During the British Mandate regime, Jewish communities in Hebron, Gaza, Shchem (Nablus), Old Jerusalem and more modern communities such as Atarot, Neveh Yaakov, Bet HaAravah and the four kibbutzim in the Etzion Bloc south of Jerusalem were violently attacked in a series of murderous riots and pogroms in 1920, 1921, 1929 and 1936-1939 culminating in the Arab war of aggression launched on the morrow of the UN Partition recommendation acceptance on November 19, 1947.  All this violence resulted not only in property damaged and lives lost but the thousands of Jews residing in these areas were forced to flee, becoming refugees.  An operation of ethnic cleansing took place and was finalized by the 19-year illegitimate Jordanian occupation when no Jew was permitted to live in those areas.

Jews resided in the area now known as the "West Bank and Gaza" or "Judea, Samaria and Gaza", that is, the territories of the original Mandate area which were occupied following the 1948-49 war by Egypt and Jordan for many centuries.  In fact, the 19-years between Israel's War of Independence and the 1967 Six Days War was one of the very few periods that Jews were prohibited from living in those area since the end of the Crusader era.

Hebron

In Hebron, a Jewish community reaching back into Biblical times was ended in 1929 after murderous Arab riots.
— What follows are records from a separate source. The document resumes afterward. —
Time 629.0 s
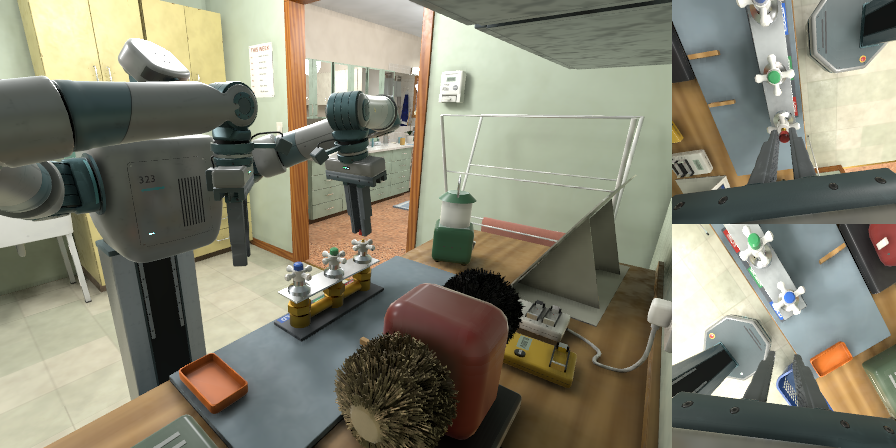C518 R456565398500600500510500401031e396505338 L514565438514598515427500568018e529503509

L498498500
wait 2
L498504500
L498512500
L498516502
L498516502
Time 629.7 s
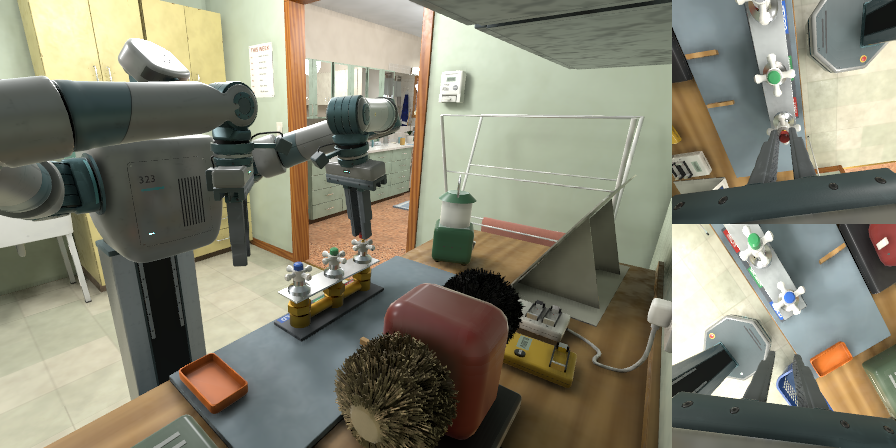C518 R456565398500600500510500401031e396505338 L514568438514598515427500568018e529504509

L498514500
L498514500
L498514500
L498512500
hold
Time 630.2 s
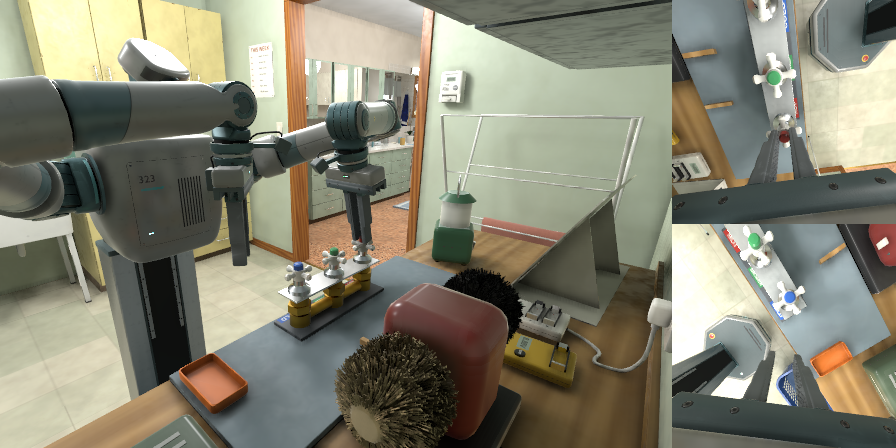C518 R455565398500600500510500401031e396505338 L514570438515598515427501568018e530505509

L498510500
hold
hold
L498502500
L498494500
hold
Only one Jewish family was in the town in 1947.

Jews from Hebron (and Tyre) founded the Venetian glass-industry in the 9th century. During the Seljuk period (1037-1194), the community was headed by Saadia b. Abraham b. Nathan. In 1166 Maimonides visited Hebron and wrote, 

“On Sunday, 9 Marheshvan (17 October), I left Jerusalem for Hebron to kiss the tombs of my ancestors in the Cave. On that day, I stood in the cave and prayed, praise be to God, (in gratitude) for everything”.  

In 1170, Benjamin of Tudela visited the city.  In 1244, the Memluk Sultan Baibars forbid Christians and Jews from entering the Cave of the Patriarchs, a decree that lasted until 1967.

Hebron was visited by Nachmanides (1270) and Ishtori HaParchi (1322) who noted the old Jewish cemetery there. The Italian traveller, Meshulam of Volterra (1481) found not more that twenty Jewish families living in Hebron.

The expulsions of Jews from the Iberia Peninsula in the 15th and 16th centuries resulted in Sephardi Jews moving into the Holy Land took place.  The Jewish community fluctuated between 8-10 families throughout the 16th century, and suffered from severe financial straits in the first half of the century. In 1540, the kabbalist Malkiel Ashkenazi established the Sephardi Abraham Avinu Synagogue, which, having been virtually destroyed under Jordanian rule, was reconstructed. In 1659, Abraham Pereyra of Amsterdam founded the Hesed Le'Abraham yeshiva in Hebron which attracted many students.

During the Peasant Arab revolt of 1834, Jews were attacked with murders and rapes occurring amongst the Jewish population.

By 1850, the Jewish population consisted of 45-60 Sephardi families, and of 50 families, followers of the Lubavitch Hasidic movement who established their community in 1823.

Gaza

In the fourth century Gaza was the primary Jewish port of Israel for international trade and commerce.  Notable medieval rabbis such as Rabbi Yisrael Najara, author of Kah Ribon Olam, the popular Shabbat song, and renowned Kabbalist Rabbi Avraham Azoulai, served in Gaza Jewish communities. The founding of the Sabbatean movement took place in Gaza in 1665 when the self-anointed "prophet", Nathan of Gaza, declared Shabtai Zvi top be the Messiah in Gaza.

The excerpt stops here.